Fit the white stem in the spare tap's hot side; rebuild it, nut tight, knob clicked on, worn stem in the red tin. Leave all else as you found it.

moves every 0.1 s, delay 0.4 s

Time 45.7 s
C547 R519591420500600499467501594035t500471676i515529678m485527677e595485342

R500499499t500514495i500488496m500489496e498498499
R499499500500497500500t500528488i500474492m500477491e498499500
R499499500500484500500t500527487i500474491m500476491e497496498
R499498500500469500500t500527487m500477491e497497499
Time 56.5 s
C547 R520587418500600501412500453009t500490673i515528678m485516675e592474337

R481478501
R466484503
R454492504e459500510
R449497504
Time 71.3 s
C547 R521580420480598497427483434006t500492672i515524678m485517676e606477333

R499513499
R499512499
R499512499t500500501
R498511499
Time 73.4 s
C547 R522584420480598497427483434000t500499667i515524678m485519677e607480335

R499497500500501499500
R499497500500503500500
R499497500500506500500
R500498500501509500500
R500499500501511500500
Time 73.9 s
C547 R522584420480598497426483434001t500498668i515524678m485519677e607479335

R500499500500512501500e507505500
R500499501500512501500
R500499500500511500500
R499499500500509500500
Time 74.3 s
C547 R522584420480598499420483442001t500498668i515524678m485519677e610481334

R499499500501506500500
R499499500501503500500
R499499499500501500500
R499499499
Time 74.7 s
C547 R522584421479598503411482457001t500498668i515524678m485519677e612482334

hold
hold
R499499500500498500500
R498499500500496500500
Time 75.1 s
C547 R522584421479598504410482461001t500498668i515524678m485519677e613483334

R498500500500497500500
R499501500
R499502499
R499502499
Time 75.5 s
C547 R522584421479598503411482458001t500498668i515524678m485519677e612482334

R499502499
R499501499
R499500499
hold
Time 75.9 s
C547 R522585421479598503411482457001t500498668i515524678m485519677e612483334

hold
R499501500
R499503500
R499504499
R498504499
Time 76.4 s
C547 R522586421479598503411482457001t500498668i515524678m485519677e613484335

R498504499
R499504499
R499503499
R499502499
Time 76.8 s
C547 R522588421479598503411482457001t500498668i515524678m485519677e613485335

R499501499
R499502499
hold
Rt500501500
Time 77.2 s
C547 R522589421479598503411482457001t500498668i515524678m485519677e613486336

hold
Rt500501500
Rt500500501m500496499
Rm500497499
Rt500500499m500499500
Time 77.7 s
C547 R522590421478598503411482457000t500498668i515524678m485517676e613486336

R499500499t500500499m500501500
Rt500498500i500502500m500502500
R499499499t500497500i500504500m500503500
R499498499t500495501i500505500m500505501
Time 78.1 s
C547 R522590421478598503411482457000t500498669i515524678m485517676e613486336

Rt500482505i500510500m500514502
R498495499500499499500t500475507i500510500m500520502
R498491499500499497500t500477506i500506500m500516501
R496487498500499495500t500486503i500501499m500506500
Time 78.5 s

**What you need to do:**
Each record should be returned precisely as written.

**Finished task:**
Fit the white stem in the spare tap's hot side; rebuild it, nut tight, knob clicked on, worn stem in the red tin. Leave all else as you found it.

moves every 0.1 s, delay 0.4 s

Time 45.7 s
C547 R519591420500600499467501594035t500471676i515529678m485527677e595485342

R500499499t500514495i500488496m500489496e498498499
R499499500500497500500t500528488i500474492m500477491e498499500
R499499500500484500500t500527487i500474491m500476491e497496498
R499498500500469500500t500527487m500477491e497497499
Time 56.5 s
C547 R520587418500600501412500453009t500490673i515528678m485516675e592474337

R481478501
R466484503
R454492504e459500510
R449497504
Time 71.3 s
C547 R521580420480598497427483434006t500492672i515524678m485517676e606477333

R499513499
R499512499
R499512499t500500501
R498511499
Time 73.4 s
C547 R522584420480598497427483434000t500499667i515524678m485519677e607480335

R499497500500501499500
R499497500500503500500
R499497500500506500500
R500498500501509500500
R500499500501511500500
Time 73.9 s
C547 R522584420480598497426483434001t500498668i515524678m485519677e607479335

R500499500500512501500e507505500
R500499501500512501500
R500499500500511500500
R499499500500509500500
Time 74.3 s
C547 R522584420480598499420483442001t500498668i515524678m485519677e610481334

R499499500501506500500
R499499500501503500500
R499499499500501500500
R499499499
Time 74.7 s
C547 R522584421479598503411482457001t500498668i515524678m485519677e612482334

hold
hold
R499499500500498500500
R498499500500496500500
Time 75.1 s
C547 R522584421479598504410482461001t500498668i515524678m485519677e613483334

R498500500500497500500
R499501500
R499502499
R499502499
Time 75.5 s
C547 R522584421479598503411482458001t500498668i515524678m485519677e612482334

R499502499
R499501499
R499500499
hold
Time 75.9 s
C547 R522585421479598503411482457001t500498668i515524678m485519677e612483334

hold
R499501500
R499503500
R499504499
R498504499
Time 76.4 s
C547 R522586421479598503411482457001t500498668i515524678m485519677e613484335

R498504499
R499504499
R499503499
R499502499
Time 76.8 s
C547 R522588421479598503411482457001t500498668i515524678m485519677e613485335

R499501499
R499502499
hold
Rt500501500
Time 77.2 s
C547 R522589421479598503411482457001t500498668i515524678m485519677e613486336

hold
Rt500501500
Rt500500501m500496499
Rm500497499
Rt500500499m500499500
Time 77.7 s
C547 R522590421478598503411482457000t500498668i515524678m485517676e613486336

R499500499t500500499m500501500
Rt500498500i500502500m500502500
R499499499t500497500i500504500m500503500
R499498499t500495501i500505500m500505501
Time 78.1 s
C547 R522590421478598503411482457000t500498669i515524678m485517676e613486336

Rt500482505i500510500m500514502
R498495499500499499500t500475507i500510500m500520502
R498491499500499497500t500477506i500506500m500516501
R496487498500499495500t500486503i500501499m500506500
Time 78.5 s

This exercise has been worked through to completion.